Understanding consensus and Paxos in distributed systems

udkl · on May 17, 2016

Readers would also be interested in this excellent Raft consensus algorithm visualization : http://thesecretlivesofdata.com/raft/

As well as : "Ice cream & distributed systems" : https://brooker.co.za/blog/2014/10/25/ice-cream.html

ansible · on May 18, 2016

Since I think that Raft is relatively easy to grok and implement, what situations make Paxos a better choice these days?

federicoponzi · on May 18, 2016

Nice links

sargun · on May 18, 2016

If you're interested in learning more about consensus algorithms, there's a great website that describes many of the variants: http://paxos.systems/.

The author also published an excellent paper on the subject called "Paxos Made Moderately Complex" (http://www.cs.cornell.edu/courses/cs7412/2011sp/paxos.pdf)

altendo · on May 17, 2016

I like how the article steps through and examines the key points of Paxos with a relatable scenario. Still a complicated subject for sure. Makes me want to go home and implement a working version for myself.

sillysaurus3 · on May 17, 2016

It's surprisingly easy to fool oneself into thinking they've successfully implemented Paxos.

You may want to try 6.824: Distributed Systems https://pdos.csail.mit.edu/6.824/ I learned a lot from working through the online coursework.

Alternatively, download the labs and see the wide variety of unit tests. There are a few devilishly difficult ones.

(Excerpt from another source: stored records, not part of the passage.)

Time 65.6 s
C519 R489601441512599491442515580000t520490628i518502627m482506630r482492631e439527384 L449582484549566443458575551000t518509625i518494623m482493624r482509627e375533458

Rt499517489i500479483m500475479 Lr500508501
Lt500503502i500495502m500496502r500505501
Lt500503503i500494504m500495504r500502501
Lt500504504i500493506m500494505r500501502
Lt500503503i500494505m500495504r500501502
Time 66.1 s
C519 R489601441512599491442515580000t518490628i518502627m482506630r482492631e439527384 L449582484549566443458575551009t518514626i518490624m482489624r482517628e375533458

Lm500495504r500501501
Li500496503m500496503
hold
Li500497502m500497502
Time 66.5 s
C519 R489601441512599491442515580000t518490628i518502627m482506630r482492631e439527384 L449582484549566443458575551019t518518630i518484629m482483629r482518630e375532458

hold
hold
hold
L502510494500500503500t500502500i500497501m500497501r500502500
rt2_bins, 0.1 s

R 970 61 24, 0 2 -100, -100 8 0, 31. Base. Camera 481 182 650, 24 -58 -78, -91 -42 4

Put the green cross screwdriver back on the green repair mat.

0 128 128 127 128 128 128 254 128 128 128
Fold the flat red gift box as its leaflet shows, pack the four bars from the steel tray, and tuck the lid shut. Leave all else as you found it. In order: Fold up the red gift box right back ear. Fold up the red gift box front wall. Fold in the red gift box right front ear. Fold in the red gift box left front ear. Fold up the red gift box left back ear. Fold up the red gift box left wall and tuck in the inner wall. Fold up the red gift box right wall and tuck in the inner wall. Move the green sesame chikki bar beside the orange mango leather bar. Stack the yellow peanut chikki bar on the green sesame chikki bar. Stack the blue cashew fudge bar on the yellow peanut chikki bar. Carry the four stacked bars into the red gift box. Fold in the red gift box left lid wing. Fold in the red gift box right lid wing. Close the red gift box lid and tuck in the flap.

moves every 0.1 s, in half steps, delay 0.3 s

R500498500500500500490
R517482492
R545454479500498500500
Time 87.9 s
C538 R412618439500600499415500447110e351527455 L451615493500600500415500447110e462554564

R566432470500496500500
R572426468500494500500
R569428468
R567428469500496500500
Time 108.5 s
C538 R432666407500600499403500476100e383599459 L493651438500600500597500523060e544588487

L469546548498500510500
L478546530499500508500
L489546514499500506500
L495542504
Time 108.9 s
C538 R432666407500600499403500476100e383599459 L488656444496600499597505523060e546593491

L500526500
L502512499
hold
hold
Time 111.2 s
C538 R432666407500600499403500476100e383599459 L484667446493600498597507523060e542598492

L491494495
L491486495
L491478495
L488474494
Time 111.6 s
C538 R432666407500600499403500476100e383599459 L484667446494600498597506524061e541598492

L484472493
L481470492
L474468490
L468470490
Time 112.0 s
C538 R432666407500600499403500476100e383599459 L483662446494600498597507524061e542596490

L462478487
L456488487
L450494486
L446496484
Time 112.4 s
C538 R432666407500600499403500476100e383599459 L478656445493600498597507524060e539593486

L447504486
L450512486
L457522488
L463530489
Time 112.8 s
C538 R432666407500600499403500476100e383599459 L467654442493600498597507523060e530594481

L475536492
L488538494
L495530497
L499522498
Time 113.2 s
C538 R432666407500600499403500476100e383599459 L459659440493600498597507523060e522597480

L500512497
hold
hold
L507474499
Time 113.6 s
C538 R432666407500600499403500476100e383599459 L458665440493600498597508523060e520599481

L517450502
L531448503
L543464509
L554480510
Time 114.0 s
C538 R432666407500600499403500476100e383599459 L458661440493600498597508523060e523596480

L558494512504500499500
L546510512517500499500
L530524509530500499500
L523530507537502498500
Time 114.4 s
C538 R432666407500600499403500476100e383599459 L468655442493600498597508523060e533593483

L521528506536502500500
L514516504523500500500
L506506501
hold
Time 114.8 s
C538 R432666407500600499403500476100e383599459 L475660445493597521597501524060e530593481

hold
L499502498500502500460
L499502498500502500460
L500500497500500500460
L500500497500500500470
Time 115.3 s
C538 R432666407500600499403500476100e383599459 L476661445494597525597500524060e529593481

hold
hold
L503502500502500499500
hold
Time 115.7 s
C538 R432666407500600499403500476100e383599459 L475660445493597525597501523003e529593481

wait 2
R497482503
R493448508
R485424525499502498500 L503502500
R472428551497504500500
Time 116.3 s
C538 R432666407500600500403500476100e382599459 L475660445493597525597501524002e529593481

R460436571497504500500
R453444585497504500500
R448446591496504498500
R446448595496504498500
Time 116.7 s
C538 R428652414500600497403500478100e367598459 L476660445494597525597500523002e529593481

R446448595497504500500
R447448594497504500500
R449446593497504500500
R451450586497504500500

defenestration · on May 17, 2016

Here you can find an example in JavaScript that visualizes the Paxos algorithm: http://harry.me/blog/2014/12/27/neat-algorithms-paxos/

0xbadcafebee · on May 17, 2016

If you want a system that's going to "just work" and not be complicated or potentially error-prone (what happens when too many nodes don't respond?), use synchronous distributed design. Paxos has its uses, but I would argue they're few and far between.

justinsaccount · on May 17, 2016

What is "synchronous distributed design"? Where all nodes have to respond and the entire system blocks until they do?

pablo_honey · on May 18, 2016

To answer your question, Fundamentally a Synchronous distributed design has nodes in the system set an upper limit on how long it takes for things to happen, like max RTT and computation time.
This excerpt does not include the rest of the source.